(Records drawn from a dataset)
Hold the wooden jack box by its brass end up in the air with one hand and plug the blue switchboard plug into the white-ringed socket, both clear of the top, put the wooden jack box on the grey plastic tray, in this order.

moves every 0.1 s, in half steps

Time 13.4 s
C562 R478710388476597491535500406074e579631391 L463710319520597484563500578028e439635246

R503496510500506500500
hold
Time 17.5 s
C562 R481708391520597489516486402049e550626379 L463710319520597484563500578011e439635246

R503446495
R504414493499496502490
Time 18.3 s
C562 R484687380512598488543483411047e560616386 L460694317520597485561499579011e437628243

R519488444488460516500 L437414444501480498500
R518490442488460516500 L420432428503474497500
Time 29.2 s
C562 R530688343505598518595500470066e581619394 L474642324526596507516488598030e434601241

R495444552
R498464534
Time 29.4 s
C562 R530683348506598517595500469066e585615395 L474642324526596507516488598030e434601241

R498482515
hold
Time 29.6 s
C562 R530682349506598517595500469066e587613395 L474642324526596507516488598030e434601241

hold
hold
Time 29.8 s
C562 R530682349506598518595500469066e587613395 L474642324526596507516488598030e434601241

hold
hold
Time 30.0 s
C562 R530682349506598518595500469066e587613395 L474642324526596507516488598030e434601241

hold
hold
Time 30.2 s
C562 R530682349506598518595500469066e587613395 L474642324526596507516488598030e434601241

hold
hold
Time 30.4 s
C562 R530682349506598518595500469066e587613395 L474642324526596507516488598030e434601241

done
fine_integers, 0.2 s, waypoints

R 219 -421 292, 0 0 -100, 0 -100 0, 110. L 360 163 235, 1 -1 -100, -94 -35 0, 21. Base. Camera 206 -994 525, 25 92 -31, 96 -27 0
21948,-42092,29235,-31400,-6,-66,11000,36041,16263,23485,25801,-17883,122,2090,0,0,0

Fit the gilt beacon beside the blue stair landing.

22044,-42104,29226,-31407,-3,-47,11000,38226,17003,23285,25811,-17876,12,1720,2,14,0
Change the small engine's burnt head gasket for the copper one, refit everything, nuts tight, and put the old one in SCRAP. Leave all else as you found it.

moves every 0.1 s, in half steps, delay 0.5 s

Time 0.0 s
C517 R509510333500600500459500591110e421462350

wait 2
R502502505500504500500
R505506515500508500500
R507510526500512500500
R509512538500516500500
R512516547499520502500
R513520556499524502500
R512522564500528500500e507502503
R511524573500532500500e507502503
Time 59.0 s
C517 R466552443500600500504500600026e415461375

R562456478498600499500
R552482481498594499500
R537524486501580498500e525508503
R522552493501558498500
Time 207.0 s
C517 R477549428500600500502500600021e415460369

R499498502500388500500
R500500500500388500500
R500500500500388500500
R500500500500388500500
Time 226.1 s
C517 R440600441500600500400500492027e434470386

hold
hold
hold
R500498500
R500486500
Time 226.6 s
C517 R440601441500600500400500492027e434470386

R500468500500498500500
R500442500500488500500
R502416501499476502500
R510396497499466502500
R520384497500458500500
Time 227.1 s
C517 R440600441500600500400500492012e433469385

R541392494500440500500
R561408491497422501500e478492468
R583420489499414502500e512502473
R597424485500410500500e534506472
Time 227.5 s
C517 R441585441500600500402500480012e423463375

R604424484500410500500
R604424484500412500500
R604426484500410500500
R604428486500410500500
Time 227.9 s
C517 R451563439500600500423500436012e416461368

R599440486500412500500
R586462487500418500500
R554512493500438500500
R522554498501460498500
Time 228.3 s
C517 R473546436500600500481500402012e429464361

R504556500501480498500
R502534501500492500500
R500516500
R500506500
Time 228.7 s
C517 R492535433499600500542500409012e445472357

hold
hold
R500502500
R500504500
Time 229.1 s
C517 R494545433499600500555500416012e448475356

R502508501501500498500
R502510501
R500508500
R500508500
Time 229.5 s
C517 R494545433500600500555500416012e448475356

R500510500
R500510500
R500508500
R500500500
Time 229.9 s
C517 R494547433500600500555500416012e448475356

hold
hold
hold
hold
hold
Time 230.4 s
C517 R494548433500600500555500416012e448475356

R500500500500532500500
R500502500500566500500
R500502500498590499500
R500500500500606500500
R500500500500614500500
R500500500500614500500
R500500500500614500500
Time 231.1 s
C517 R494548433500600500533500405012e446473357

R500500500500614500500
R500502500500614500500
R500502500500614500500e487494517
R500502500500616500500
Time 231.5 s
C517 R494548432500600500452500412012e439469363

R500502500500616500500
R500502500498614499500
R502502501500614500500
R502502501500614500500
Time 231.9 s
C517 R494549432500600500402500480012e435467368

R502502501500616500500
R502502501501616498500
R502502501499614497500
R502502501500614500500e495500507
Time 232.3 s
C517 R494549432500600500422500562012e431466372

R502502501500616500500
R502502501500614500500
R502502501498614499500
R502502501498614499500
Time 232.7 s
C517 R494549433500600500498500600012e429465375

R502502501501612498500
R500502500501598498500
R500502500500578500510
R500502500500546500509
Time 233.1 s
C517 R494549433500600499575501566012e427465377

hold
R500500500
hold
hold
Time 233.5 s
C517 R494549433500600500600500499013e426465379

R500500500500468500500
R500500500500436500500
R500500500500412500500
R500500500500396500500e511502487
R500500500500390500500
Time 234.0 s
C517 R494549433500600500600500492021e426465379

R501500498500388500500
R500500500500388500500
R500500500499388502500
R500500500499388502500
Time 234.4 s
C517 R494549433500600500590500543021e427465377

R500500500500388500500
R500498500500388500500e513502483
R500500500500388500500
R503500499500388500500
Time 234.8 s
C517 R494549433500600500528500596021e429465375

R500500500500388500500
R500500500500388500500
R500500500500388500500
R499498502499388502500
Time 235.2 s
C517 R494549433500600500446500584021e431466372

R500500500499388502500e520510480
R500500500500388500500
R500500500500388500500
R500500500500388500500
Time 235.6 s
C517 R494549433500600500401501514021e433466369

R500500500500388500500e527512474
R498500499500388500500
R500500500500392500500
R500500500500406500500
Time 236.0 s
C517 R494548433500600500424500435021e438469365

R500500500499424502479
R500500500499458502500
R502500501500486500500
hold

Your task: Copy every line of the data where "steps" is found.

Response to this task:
moves every 0.1 s, in half steps
moves every 0.1 s, in half steps, delay 0.5 s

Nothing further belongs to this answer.